Dalam dunia otomotif, tak jarang muncul sebuah pertanyaan akan perlu atau tidaknya mengganti air radiator secara berkala. Jawaban dari pertanyaan tersebut adalah iya, dan ini merupakan salah satu hal wajib yang perlu dilakukan dengan rutin selain mengganti oli mesin.
Mengabaikan kondisi cairan pendingin, sama saja dengan membiarkan mesin motor kalian menghadapi risiko kerusakan serius akibat panas berlebih. Oleh karena itu, kali ini kami akan membagikan sedikit tips dalam mengganti air radiator pada motor.
Daftar Isi [Show]
Fungsi Coolant pada Mesin Motor
Sistem pendingin, bekerja layaknya sistem pengatur suhu ruangan untuk mesin. Saat kendaraan dioperasikan, mesin akan menghasilkan panas yang sangat tinggi. Di sinilah peran coolant atau cairan radiator diperlukan. Cairan ini bersirkulasi menyerap panas dari blok mesin dan membuangnya melalui kisi-kisi radiator.
Berbeda dengan air mineral biasa, Honda Pre-mix Coolant memiliki formula khusus dengan titik didih yang lebih tinggi dan titik beku yang rendah. Selain itu, terdapat aditif anti-karat yang melindungi komponen logam di dalam mesin dari korosi.
Mengapa Penggantian Berkala Itu Wajib?
Cairan pendingin tidak memiliki masa pakai selamanya. Seiring waktu, kualitas kimiawinya akan menurun. Berikut adalah alasan mengapa kalian harus disiplin melakukan penggantian:
- Aditif Anti-Karat Bisa Habis: Inhibitor di dalam coolant berfungsi mencegah korosi pada radiator dan pompa air. Jika aditif ini, logam akan mulai berkarat dan menyumbat saluran radiator.
- Menjaga Titik Didih Tetap Optimal: Coolant yang sudah terdegradasi tidak lagi efektif menahan panas. Hal ini membuat mesin cepat mengalami overheat, terutama saat terjebak kemacetan panjang.
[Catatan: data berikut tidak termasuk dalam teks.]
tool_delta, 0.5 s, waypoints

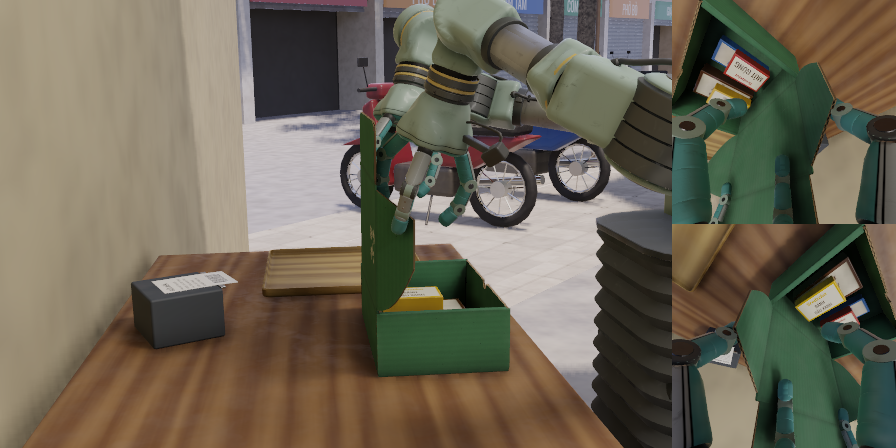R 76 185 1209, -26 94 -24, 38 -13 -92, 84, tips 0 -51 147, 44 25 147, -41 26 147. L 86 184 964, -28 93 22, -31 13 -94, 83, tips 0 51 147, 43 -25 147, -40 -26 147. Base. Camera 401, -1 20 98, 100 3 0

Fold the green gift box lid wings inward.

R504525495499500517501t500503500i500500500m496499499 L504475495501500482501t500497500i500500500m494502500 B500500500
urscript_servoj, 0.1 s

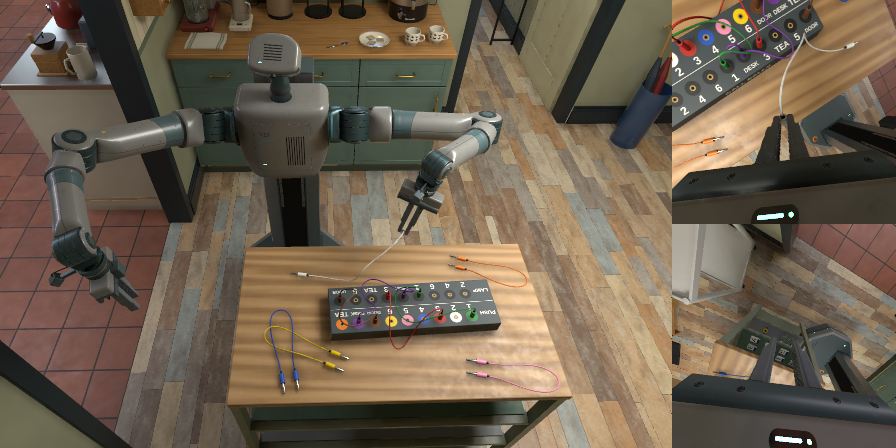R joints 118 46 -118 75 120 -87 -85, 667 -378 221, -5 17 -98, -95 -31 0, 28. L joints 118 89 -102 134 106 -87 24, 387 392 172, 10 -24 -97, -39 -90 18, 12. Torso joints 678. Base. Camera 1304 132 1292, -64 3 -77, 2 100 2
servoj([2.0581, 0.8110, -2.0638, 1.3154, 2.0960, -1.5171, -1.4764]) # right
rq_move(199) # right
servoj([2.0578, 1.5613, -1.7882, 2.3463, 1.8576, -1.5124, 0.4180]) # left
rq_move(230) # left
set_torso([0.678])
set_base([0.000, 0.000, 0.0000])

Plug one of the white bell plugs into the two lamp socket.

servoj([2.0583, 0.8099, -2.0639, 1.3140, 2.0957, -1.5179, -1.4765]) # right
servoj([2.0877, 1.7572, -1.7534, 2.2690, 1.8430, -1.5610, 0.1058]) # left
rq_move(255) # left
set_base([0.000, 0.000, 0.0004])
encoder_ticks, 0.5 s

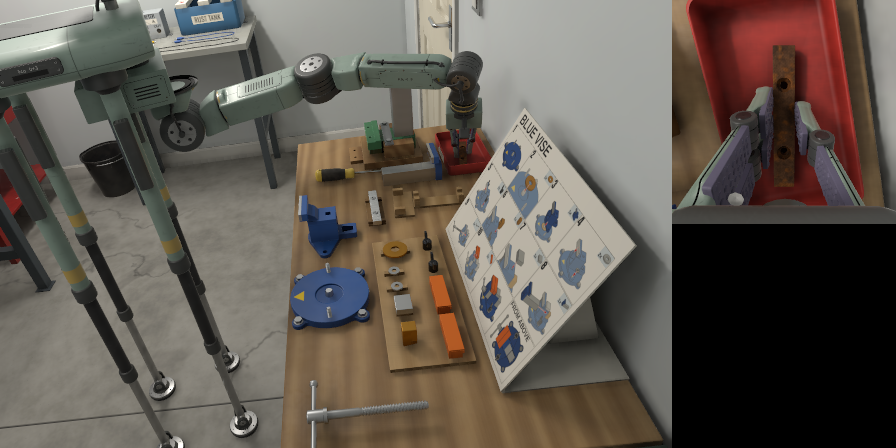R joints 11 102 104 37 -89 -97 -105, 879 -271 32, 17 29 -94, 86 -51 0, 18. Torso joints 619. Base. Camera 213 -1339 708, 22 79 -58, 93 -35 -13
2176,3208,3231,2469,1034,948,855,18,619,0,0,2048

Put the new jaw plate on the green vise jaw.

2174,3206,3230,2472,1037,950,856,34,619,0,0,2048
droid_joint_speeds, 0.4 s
- Mencegah Kerusakan Pompa Air: Cairan yang terkontaminasi dapat bersifat abrasif, yang berpotensi merusak seal dan bantalan pompa air, sehingga sirkulasi pendingin terhenti sepenuhnya.
Panduan Perawatan
Agar performa motor tetap terjaga, ada beberapa langkah preventif yang bisa kalian lakukan. Langkah-langkah tersebut, meliputi sebagai berikut:
- Secara umum, Honda merekomendasikan penggantian coolant setiap 2 tahun atau 24.000 km, tergantung mana yang tercapai lebih dulu.
- Hindari mencampur merek coolant. Gunakan cairan pendingin resmi seperti kode part 08CLAH50500 yang sudah diformulasikan khusus untuk material mesin Honda.
- Pastikan cairan di tabung cadangan berada di antara garis Low dan Full. Jika cairan terlihat keruh atau kecoklatan, segera kuras dan ganti dengan yang baru.
Melakukan perawatan pada sistem pendingin adalah investasi murah untuk mencegah biaya turun mesin yang mahal. Jangan menunggu hingga lampu indikator suhu menyala atau mesin terasa sangat panas.
Bagi kalian pengguna motor Honda, lakukan pengecekan rutin di bengkel resmi AHASS untuk memastikan proses pengurasan dilakukan secara profesional tanpa meninggalkan gelembung udara dalam sistem.